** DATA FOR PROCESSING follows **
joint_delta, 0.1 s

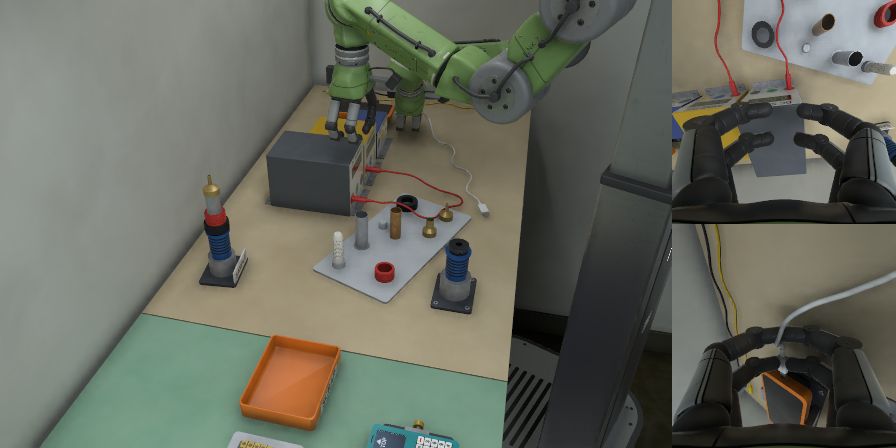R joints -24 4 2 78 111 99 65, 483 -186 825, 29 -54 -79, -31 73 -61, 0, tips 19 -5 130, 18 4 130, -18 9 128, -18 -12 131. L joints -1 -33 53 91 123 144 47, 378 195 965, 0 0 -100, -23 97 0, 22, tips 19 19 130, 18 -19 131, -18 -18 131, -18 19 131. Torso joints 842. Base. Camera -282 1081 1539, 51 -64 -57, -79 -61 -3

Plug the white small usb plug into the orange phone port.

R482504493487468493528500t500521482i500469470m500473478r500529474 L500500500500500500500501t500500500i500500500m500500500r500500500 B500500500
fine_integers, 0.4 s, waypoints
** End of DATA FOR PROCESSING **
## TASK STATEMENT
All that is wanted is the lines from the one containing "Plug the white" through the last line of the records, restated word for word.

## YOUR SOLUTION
Plug the white small usb plug into the orange phone port.

R482504493487468493528500t500521482i500469470m500473478r500529474 L500500500500500500500501t500500500i500500500m500500500r500500500 B500500500
fine_integers, 0.4 s, waypoints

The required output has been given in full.